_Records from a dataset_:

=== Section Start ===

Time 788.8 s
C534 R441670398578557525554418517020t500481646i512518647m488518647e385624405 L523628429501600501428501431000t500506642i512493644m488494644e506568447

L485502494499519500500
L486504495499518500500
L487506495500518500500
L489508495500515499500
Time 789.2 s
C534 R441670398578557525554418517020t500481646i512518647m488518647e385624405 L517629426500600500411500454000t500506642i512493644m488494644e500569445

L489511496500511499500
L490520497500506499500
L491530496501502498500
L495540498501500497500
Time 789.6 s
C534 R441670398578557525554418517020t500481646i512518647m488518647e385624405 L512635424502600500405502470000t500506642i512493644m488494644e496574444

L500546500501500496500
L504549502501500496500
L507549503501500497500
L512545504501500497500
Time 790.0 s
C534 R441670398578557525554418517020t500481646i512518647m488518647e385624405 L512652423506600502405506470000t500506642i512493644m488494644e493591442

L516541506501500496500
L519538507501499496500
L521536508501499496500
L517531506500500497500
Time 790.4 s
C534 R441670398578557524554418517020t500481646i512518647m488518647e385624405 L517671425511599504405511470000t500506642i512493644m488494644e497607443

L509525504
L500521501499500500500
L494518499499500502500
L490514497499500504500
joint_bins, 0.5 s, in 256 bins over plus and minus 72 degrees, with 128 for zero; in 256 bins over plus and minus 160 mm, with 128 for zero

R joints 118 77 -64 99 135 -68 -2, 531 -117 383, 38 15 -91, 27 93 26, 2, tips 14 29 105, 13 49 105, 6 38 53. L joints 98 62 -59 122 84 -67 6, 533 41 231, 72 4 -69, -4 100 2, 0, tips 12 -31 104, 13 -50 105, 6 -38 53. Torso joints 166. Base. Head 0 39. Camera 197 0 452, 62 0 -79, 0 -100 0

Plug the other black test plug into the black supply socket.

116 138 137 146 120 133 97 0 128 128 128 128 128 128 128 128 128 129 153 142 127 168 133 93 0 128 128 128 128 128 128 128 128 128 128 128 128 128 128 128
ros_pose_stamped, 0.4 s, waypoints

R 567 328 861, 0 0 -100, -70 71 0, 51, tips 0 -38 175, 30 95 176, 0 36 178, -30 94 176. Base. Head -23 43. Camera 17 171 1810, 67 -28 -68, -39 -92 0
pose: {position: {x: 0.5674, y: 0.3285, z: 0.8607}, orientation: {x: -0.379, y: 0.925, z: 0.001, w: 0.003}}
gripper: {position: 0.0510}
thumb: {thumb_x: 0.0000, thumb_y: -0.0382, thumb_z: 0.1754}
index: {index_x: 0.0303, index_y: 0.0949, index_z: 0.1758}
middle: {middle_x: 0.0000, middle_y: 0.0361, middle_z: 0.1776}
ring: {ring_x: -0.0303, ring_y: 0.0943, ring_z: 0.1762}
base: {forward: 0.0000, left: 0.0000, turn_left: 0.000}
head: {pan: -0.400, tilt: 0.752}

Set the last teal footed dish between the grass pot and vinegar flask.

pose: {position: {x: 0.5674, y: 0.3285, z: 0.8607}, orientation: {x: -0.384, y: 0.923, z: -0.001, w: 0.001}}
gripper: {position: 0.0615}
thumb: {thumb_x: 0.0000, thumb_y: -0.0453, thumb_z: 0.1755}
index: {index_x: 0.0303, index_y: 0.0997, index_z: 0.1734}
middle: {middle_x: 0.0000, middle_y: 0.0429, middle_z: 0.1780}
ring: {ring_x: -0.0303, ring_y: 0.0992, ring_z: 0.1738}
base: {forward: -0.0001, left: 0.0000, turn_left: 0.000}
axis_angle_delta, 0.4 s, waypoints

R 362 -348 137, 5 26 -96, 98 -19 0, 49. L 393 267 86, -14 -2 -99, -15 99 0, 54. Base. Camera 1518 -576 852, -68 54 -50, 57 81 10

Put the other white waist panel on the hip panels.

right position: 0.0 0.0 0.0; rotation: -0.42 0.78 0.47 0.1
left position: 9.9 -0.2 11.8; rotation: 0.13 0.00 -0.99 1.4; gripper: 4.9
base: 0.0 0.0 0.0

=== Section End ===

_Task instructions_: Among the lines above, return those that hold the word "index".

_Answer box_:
index: {index_x: 0.0303, index_y: 0.0949, index_z: 0.1758}
index: {index_x: 0.0303, index_y: 0.0997, index_z: 0.1734}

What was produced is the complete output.